Despite announcing a probable entry into Mexico of Belviq (lorcaserin), shares of Arena Pharmaceuticals, Inc. (NASDAQ:ARNA) went down 2.31% in trading in a single day recently. Year-to-date, the stock has gone down more than 9%, and 23.25% from this year’s high achieved in mid-January 2013.
We have been forever waiting for the regulatory processes to get over with so they can launch the first drug in their portfolio. It seems like we will have to wait awhile longer now. So while we wait, lets sit down and wonder whether today’s dip should be used to buy into the stock, or is it a signal for those already invested to exit.
So whats going on at Arena Pharmaceuticals, Inc. (NASDAQ:ARNA)?
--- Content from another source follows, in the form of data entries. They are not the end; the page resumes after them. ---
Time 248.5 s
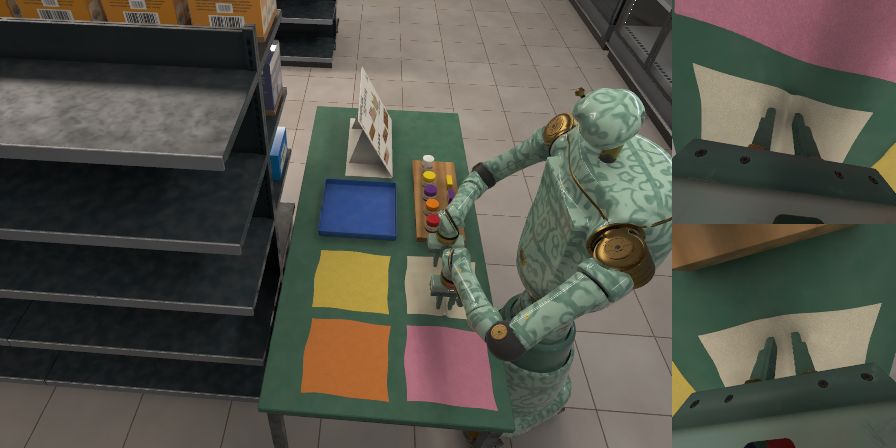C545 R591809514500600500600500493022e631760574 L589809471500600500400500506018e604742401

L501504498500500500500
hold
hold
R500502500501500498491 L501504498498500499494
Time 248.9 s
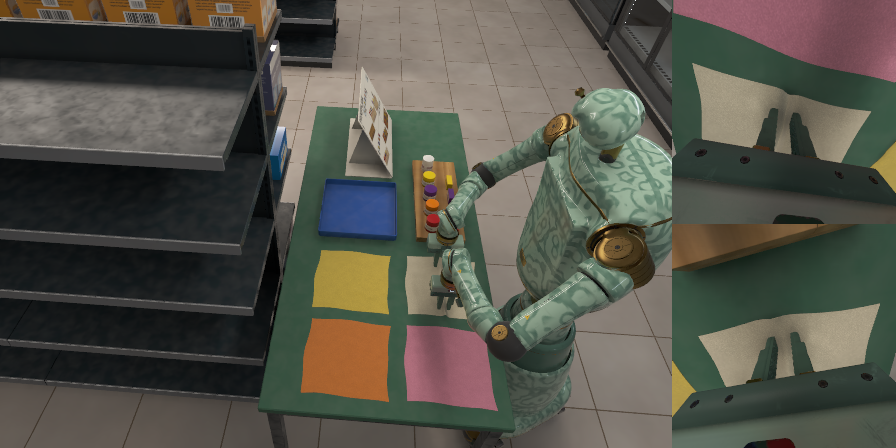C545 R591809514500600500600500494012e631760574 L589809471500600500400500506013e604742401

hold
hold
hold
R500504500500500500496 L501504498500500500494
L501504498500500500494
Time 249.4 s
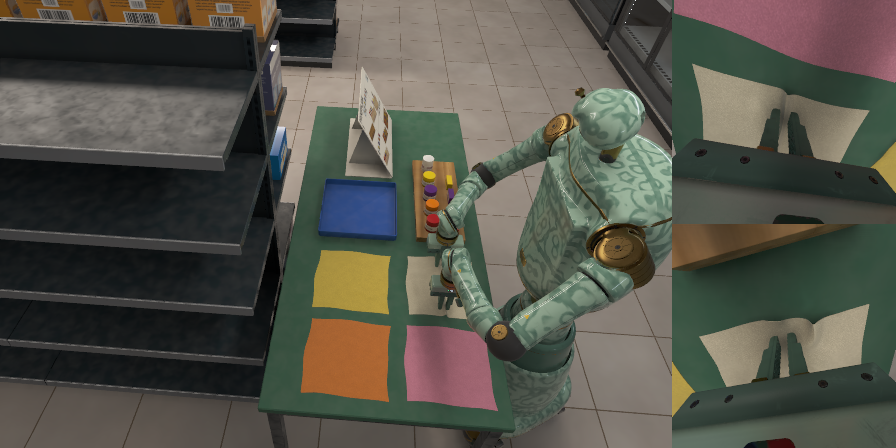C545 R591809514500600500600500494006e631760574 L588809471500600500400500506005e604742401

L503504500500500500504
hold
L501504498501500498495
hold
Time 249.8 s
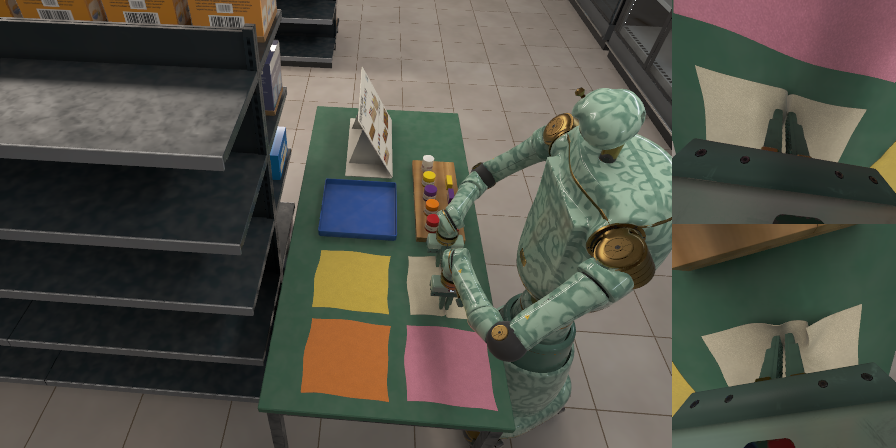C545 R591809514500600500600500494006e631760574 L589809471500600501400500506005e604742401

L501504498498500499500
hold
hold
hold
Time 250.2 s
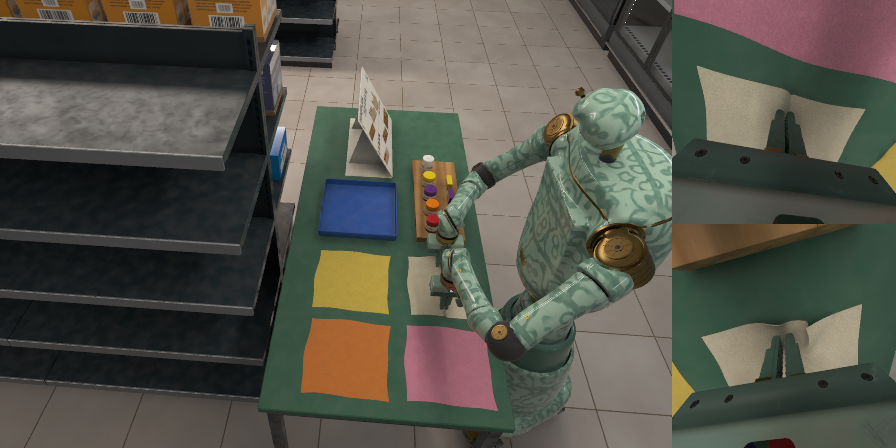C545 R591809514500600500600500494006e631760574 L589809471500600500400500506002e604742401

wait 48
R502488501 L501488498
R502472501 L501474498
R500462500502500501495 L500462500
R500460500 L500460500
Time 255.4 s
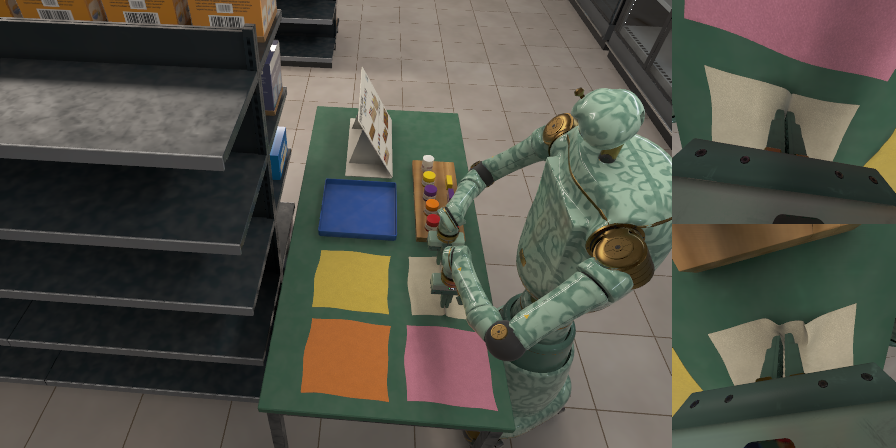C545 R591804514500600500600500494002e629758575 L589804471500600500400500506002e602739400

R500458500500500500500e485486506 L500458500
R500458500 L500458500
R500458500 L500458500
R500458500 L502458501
Right now, and as everyone knows, Arena Pharmaceuticals, Inc. (NASDAQ:ARNA) is a single drug company with one FDA approved anti-obesity drug, Belviq. The company, however, has four candidates, one each for pulmonary arterial hypertension, thrombotic diseases, autoimmune diseases and pain, in pre-clinical and phase 1 development phases.
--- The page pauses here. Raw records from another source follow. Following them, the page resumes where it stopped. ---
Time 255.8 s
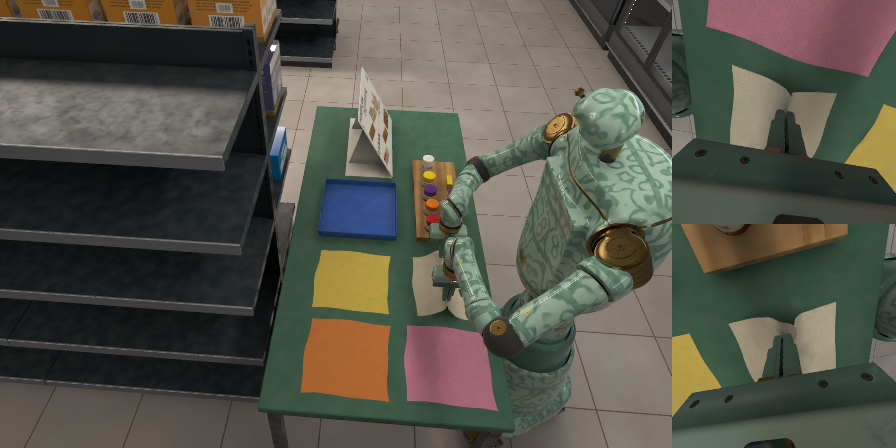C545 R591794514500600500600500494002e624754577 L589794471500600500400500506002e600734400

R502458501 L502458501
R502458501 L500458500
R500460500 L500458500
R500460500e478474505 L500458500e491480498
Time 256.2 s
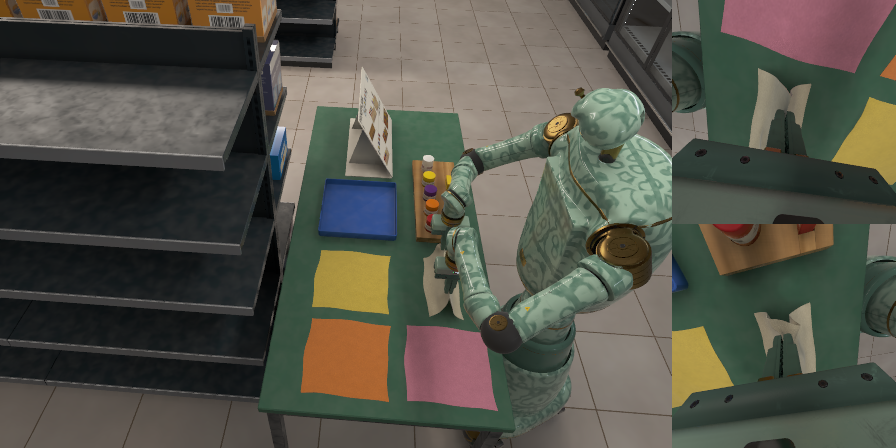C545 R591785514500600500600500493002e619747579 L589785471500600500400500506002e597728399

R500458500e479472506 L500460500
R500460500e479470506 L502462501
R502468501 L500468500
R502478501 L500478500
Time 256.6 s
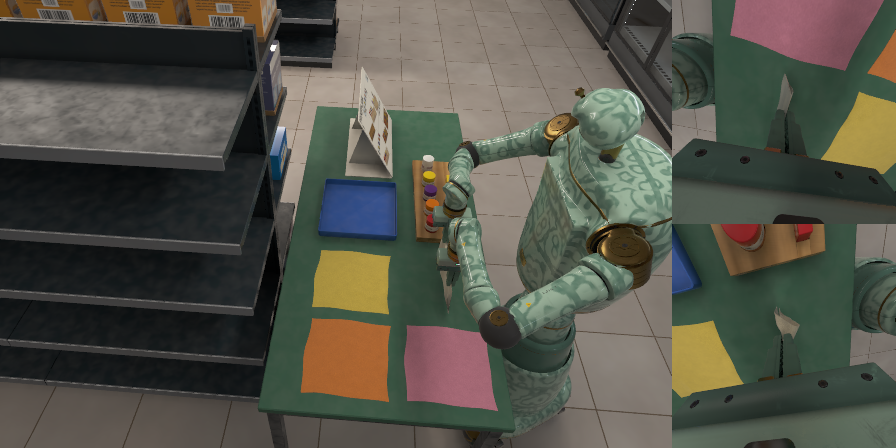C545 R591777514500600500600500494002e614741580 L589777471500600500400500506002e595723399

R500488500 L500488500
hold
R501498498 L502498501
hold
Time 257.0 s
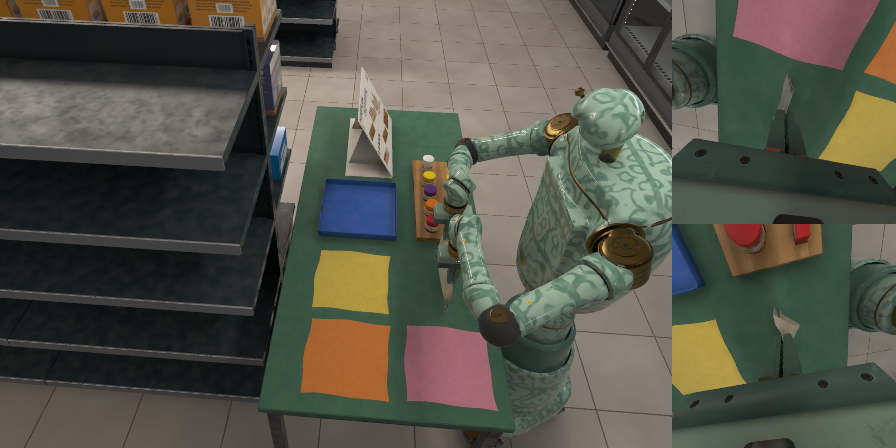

Arena Pharmaceuticals, Inc. (NASDAQ:ARNA) is yet to report profits. Total revenue for the year ended December 2012 was $27.589 million, a quantum jump from $12.7 million reported for the FY 2011. The increase in revenue was mainly due to milestone payments of $20 million from Eisai. Net loss for the year was $88.30 million mostly due to high research and development expenses. However, it was approximately $23 million lower than the prior year.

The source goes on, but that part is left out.